Class 10

Objects, Sets, Dictionaries

Objectives for today

  • Explain when sets are used
  • Describe sets as unordered unique collections of objects of arbitrary type
  • Create a set
  • Explain and use functions, methods and operators on sets including adding, deleting, membership, etc.
  • Explain the properties of different data structures
  • Explain when dictionaries are used
  • Describe dictionaries as a key-value store
  • Create a dictionary
  • Explain and use functions, methods and operators on dictionaries including adding, indexing, deleting, etc.

A Brief Word about Classes

We previously introduced the notion of objects and Object-Oriented Programming, but didn’t answer the question of how objects are defined. Objects are defined by Classes, specifically objects are instances of classes.

We can think of the class as the blueprint describing what data and methods an object will have. Consider a “people” class. People will have attributes, e.g. name, age, and methods that perform computations on those attributes. An instance of the People class will be a specific “person”.

In Python classes are synonymous with types, that is each type is a Class. When we invoke help with a type we are obtaining information about the class, e.g. help(str) or help(int). As we continue throughout the semester we will learn more about Classes. For the purpose of today we will just focus on how to create instances of a class.

Set: An Introduction

Recall when we introduced Lists, we described a List as a “data structure”. And that data structures were a particular way of organizing data, with different data structures being designed for different kinds of computations.

Today we are going to introduce a new data structure, sets and the set type (class). In a mathematical context, a set is a collection of distinct values. So too in Python (and CS generally). Specifically a set data structure is a:

  • Unordered collection, in which
  • All values are unique, i.e., there are no duplicates

A set differs from a List in these two key properties: recall that a List is ordered and can have duplicates.

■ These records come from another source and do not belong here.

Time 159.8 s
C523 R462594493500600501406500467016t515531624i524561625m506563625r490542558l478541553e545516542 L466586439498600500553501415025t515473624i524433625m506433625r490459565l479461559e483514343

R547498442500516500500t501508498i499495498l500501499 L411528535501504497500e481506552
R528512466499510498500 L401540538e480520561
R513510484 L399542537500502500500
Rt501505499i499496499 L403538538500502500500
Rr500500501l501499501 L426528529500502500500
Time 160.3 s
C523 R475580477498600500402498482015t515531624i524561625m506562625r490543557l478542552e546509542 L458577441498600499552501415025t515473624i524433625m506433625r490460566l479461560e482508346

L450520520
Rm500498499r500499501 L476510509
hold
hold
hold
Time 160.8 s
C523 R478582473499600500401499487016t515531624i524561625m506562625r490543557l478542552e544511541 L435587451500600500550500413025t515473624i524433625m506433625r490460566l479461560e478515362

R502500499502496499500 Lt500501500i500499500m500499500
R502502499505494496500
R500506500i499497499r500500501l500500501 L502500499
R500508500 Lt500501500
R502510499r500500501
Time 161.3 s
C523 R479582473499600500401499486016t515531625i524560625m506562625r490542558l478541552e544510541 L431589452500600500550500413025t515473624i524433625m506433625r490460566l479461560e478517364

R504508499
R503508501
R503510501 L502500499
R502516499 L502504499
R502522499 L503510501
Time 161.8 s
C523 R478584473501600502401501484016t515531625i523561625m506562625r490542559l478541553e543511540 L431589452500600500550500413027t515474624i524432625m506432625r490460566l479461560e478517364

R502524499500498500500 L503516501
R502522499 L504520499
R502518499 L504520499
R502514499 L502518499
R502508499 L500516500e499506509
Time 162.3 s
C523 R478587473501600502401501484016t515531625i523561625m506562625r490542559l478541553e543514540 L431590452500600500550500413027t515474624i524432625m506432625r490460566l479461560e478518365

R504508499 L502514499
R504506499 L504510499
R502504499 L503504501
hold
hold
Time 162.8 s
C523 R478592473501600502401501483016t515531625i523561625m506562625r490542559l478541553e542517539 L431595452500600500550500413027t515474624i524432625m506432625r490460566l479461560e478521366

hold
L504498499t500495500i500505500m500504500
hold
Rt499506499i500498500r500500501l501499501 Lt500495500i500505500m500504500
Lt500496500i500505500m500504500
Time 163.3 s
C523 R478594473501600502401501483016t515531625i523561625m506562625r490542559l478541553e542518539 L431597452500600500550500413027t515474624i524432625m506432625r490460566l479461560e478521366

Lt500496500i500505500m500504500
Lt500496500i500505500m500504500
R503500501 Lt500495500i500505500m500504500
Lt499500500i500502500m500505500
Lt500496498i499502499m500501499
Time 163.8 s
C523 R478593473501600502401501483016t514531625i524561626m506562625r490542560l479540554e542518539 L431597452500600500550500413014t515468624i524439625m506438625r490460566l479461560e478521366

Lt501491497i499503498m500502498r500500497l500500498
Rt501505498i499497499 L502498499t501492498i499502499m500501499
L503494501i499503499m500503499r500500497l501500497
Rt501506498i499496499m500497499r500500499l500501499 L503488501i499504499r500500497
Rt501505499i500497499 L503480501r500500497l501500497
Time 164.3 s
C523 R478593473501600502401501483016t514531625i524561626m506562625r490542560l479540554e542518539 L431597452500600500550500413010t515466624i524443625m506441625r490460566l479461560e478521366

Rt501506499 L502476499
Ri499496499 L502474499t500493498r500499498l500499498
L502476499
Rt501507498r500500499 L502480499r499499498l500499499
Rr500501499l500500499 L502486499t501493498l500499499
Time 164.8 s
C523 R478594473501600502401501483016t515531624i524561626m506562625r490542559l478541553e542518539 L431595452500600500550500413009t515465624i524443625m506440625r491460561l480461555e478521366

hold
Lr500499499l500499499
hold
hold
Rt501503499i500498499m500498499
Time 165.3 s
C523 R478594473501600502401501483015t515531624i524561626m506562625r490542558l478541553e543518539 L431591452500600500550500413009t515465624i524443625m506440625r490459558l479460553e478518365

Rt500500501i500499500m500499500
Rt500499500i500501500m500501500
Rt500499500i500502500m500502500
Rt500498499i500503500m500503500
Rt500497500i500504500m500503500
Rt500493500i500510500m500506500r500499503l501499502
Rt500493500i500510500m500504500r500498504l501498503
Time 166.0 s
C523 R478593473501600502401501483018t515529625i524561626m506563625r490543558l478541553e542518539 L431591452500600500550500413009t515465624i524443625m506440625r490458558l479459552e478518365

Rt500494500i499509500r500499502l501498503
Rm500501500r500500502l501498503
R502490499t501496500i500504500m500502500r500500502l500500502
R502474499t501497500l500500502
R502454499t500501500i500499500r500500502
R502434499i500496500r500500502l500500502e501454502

These properties facilitate very fast operations like de-duplication and membership, but also introduce some requirements on the kind of values we can store in a set. Specifically all values must be “hashable”. For our purposes, “hashable” implies “comparable” (so uniqueness can be enforced) and immutable so that prior comparisons aren’t invalidated by changing an object within the set.

What are the kinds of operations we would want to perform with sets?

  • Create a new set
  • Add values to a set
  • Remove a value from a set
  • Query if a value is in a set
  • Set intersection (collection of values in two/both sets)
  • Set union (collection of values in one or both sets)
  • Set difference (“subtract” all values in another set)
  • Set symmetric difference (collection of values only in one of two sets)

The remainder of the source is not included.